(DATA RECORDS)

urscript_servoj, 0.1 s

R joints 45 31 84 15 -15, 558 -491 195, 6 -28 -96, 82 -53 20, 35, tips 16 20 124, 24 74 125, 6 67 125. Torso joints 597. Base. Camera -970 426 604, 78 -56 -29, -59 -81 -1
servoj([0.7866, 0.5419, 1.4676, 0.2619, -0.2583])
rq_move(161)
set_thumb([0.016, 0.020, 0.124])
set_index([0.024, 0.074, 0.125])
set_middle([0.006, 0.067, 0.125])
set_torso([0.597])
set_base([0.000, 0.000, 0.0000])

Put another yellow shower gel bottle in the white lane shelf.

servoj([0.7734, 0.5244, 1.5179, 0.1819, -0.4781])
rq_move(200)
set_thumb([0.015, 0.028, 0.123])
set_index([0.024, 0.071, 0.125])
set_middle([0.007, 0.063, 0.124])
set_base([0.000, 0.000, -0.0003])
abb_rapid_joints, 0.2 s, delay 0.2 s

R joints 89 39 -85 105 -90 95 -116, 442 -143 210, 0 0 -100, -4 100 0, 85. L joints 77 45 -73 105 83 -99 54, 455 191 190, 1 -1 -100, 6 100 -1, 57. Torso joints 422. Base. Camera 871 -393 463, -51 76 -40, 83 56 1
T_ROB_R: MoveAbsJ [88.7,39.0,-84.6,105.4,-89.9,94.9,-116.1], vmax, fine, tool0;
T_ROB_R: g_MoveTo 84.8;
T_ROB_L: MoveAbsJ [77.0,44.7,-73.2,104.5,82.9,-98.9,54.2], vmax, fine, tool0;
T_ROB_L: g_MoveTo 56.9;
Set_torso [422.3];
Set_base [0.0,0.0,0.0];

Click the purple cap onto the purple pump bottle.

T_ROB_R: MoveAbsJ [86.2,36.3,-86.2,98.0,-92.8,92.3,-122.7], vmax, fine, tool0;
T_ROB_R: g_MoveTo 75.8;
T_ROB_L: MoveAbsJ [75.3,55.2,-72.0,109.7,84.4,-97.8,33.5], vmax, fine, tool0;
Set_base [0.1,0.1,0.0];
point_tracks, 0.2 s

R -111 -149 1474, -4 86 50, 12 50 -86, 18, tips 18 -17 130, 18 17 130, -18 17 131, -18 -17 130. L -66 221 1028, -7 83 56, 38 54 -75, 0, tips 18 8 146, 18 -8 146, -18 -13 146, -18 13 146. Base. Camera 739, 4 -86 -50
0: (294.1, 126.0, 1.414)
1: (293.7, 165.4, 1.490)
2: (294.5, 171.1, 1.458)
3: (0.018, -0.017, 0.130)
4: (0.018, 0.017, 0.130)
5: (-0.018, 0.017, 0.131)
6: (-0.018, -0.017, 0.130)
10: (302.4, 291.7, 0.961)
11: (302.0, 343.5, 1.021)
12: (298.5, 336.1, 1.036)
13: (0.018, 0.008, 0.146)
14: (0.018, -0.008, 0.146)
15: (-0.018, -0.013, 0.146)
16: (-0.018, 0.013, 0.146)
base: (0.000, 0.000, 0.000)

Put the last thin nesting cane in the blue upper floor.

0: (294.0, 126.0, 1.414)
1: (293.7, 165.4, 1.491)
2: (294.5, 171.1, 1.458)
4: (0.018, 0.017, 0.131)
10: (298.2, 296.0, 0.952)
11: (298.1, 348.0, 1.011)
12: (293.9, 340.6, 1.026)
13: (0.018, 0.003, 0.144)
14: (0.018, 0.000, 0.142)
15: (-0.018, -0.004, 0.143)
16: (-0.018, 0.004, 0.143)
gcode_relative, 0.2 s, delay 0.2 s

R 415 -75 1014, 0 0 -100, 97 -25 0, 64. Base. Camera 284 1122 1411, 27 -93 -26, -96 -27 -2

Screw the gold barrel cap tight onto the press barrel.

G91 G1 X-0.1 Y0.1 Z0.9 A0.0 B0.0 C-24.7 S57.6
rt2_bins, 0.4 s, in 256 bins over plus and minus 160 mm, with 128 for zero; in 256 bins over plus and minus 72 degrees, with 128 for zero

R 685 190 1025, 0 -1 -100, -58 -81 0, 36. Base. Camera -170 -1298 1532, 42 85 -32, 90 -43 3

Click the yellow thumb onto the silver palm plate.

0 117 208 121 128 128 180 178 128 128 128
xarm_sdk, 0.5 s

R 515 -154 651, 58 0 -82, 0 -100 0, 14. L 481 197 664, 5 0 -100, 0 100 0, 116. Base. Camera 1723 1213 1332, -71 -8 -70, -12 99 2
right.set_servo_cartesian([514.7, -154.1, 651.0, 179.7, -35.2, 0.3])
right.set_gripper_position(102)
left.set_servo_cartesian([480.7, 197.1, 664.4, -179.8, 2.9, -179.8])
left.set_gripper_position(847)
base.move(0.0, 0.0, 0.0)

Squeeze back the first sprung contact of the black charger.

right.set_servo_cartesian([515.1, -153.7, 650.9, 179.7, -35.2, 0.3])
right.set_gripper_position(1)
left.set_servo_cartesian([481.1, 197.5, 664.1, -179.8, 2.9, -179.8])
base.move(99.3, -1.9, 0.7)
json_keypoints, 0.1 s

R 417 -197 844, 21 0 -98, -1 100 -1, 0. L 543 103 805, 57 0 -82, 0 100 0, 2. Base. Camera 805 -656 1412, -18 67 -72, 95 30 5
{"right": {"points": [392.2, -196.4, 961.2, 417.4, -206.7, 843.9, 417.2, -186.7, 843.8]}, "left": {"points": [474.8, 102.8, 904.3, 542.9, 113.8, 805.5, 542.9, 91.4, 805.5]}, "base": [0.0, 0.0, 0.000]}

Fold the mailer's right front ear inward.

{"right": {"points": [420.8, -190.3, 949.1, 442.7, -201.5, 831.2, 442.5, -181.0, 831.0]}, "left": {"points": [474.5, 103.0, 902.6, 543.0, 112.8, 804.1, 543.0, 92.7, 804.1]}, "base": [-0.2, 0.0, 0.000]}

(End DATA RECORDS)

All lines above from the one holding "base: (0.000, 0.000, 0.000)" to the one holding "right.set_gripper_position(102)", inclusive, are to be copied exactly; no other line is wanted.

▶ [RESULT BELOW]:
base: (0.000, 0.000, 0.000)

Put the last thin nesting cane in the blue upper floor.

0: (294.0, 126.0, 1.414)
1: (293.7, 165.4, 1.491)
2: (294.5, 171.1, 1.458)
4: (0.018, 0.017, 0.131)
10: (298.2, 296.0, 0.952)
11: (298.1, 348.0, 1.011)
12: (293.9, 340.6, 1.026)
13: (0.018, 0.003, 0.144)
14: (0.018, 0.000, 0.142)
15: (-0.018, -0.004, 0.143)
16: (-0.018, 0.004, 0.143)
gcode_relative, 0.2 s, delay 0.2 s

R 415 -75 1014, 0 0 -100, 97 -25 0, 64. Base. Camera 284 1122 1411, 27 -93 -26, -96 -27 -2

Screw the gold barrel cap tight onto the press barrel.

G91 G1 X-0.1 Y0.1 Z0.9 A0.0 B0.0 C-24.7 S57.6
rt2_bins, 0.4 s, in 256 bins over plus and minus 160 mm, with 128 for zero; in 256 bins over plus and minus 72 degrees, with 128 for zero

R 685 190 1025, 0 -1 -100, -58 -81 0, 36. Base. Camera -170 -1298 1532, 42 85 -32, 90 -43 3

Click the yellow thumb onto the silver palm plate.

0 117 208 121 128 128 180 178 128 128 128
xarm_sdk, 0.5 s

R 515 -154 651, 58 0 -82, 0 -100 0, 14. L 481 197 664, 5 0 -100, 0 100 0, 116. Base. Camera 1723 1213 1332, -71 -8 -70, -12 99 2
right.set_servo_cartesian([514.7, -154.1, 651.0, 179.7, -35.2, 0.3])
right.set_gripper_position(102)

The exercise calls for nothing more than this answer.